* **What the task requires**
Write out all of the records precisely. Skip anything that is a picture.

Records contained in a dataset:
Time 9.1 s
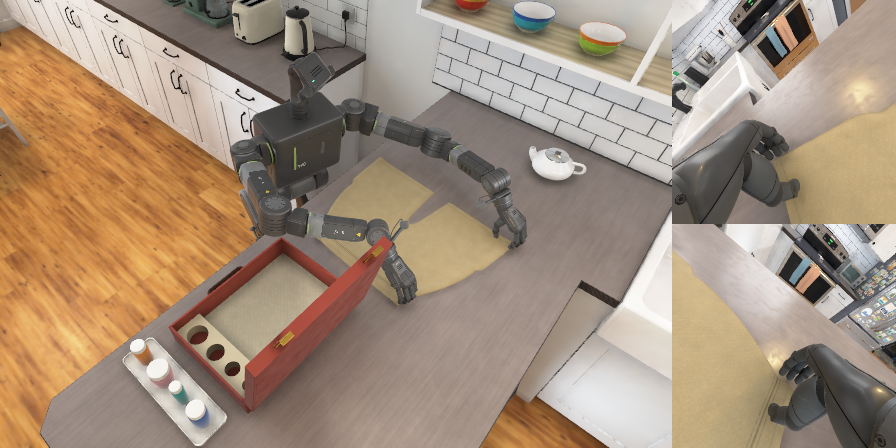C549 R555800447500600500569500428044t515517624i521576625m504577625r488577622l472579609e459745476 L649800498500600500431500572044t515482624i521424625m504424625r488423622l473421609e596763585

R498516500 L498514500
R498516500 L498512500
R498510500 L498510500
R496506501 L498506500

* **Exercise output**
Time 9.1 s
C549 R555800447500600500569500428044t515517624i521576625m504577625r488577622l472579609e459745476 L649800498500600500431500572044t515482624i521424625m504424625r488423622l473421609e596763585

R498516500 L498514500
R498516500 L498512500
R498510500 L498510500
R496506501 L498506500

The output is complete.